Las políticas sociales y los sistemas de protección también influyen en esta situación. En los países donde el gasto público en protección social es elevado, como en Suecia o Dinamarca, la brecha entre hombres y mujeres se reduce. Estos países han implementado medidas para limitar las desigualdades de género y apoyar a los hogares más frágiles.

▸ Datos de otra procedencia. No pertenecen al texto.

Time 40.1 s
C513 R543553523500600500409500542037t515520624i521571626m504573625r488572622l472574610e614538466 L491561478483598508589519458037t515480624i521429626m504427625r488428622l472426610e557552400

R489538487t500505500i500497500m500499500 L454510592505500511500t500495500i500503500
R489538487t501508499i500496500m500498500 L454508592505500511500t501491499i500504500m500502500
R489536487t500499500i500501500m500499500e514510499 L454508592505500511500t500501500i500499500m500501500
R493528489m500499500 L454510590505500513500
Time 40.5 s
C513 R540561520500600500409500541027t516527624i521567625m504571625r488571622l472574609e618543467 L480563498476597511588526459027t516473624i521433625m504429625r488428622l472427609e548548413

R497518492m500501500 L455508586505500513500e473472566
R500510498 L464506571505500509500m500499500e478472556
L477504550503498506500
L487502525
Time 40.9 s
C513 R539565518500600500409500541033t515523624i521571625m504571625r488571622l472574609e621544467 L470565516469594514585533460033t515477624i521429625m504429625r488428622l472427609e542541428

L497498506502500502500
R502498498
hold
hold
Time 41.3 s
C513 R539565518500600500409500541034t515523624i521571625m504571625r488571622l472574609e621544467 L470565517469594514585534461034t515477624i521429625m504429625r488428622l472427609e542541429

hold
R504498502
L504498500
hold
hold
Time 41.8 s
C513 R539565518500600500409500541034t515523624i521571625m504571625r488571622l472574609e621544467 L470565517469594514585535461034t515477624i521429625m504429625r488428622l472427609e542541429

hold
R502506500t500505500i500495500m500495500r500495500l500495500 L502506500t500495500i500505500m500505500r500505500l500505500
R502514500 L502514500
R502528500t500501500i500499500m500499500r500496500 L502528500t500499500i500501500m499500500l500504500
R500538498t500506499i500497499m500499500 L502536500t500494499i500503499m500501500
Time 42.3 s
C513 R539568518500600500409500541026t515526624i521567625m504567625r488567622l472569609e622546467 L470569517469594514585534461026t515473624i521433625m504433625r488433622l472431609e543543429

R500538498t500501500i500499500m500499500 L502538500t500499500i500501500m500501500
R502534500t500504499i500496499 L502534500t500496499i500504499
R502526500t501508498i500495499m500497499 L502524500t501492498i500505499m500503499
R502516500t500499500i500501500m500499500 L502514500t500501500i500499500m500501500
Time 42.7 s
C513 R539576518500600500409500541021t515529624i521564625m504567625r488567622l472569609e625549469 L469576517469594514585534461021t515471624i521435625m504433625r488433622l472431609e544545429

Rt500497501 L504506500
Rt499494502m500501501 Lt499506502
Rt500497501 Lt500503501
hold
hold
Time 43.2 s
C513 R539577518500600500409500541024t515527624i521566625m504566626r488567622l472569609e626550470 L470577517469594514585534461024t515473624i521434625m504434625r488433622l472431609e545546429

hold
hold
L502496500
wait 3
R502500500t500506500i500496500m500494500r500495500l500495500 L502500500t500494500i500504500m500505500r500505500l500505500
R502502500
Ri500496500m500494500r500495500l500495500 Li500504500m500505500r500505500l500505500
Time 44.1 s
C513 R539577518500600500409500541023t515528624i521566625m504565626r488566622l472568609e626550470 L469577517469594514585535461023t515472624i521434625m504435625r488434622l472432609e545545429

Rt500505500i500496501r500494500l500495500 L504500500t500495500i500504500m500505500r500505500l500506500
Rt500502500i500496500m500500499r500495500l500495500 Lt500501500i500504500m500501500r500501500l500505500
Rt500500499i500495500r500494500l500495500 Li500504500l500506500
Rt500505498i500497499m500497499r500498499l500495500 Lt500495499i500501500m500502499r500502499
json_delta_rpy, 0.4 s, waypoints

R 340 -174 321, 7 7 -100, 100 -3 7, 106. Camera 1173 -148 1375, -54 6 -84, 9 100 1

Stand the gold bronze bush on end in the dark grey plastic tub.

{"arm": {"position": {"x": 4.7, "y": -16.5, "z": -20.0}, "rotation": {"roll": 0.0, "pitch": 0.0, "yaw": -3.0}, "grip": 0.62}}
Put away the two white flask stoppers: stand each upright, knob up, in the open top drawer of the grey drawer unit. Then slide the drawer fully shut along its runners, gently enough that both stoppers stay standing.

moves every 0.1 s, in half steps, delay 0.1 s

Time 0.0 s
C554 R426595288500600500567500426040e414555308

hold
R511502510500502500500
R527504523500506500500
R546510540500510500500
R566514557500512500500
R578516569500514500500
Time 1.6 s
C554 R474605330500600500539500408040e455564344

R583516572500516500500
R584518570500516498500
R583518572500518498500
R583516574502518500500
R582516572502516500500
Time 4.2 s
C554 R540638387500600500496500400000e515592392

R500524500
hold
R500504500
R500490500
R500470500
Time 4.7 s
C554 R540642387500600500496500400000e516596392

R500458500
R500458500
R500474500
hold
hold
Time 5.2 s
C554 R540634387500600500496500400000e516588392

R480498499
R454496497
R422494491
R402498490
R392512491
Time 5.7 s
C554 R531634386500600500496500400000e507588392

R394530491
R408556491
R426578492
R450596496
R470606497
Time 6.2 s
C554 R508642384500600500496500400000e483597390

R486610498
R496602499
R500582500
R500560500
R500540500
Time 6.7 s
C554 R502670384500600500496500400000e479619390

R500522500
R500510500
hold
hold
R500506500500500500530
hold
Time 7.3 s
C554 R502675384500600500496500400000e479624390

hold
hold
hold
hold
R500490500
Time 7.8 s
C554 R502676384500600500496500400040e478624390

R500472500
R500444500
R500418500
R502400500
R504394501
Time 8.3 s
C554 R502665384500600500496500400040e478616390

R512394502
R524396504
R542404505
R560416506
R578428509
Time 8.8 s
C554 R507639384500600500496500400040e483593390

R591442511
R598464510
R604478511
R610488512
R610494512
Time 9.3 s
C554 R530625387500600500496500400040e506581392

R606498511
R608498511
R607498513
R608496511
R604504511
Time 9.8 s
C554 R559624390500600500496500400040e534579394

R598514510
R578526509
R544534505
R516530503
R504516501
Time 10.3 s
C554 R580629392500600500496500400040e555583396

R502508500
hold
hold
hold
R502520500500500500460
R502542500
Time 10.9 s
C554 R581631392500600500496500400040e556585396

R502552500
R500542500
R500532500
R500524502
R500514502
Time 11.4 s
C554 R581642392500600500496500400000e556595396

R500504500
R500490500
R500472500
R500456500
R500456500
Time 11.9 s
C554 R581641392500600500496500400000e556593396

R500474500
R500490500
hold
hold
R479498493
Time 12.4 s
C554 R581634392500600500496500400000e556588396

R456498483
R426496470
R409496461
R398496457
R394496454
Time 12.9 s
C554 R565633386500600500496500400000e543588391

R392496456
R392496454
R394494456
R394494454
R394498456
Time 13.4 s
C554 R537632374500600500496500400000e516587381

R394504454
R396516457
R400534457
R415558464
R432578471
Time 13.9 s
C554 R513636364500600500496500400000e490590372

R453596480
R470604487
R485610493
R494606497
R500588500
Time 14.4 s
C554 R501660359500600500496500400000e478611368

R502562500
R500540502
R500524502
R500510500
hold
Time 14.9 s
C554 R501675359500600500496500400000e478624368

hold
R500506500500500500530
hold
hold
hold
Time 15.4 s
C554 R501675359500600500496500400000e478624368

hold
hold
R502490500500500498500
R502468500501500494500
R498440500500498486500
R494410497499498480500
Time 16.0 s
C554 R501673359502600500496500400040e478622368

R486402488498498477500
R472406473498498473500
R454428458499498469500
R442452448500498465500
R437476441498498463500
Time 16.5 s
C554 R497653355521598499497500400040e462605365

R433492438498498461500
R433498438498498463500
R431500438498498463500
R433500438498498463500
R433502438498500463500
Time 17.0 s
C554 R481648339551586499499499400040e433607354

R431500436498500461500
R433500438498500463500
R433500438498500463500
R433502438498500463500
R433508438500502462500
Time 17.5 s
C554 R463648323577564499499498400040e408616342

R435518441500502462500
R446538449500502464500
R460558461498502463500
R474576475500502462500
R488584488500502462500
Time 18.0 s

Las zonas rurales y las familias monoparentales están entre los grupos más afectados. En Grecia o Bulgaria, las mujeres que viven en zonas rurales sufren una brecha de pobreza energética mucho mayor que en las ciudades. Las madres solteras, que representan hasta el 96 % de los hogares monoparentales en algunos países, están particularmente expuestas. En Croacia o Estonia, la brecha alcanza casi un 10 % en su contra.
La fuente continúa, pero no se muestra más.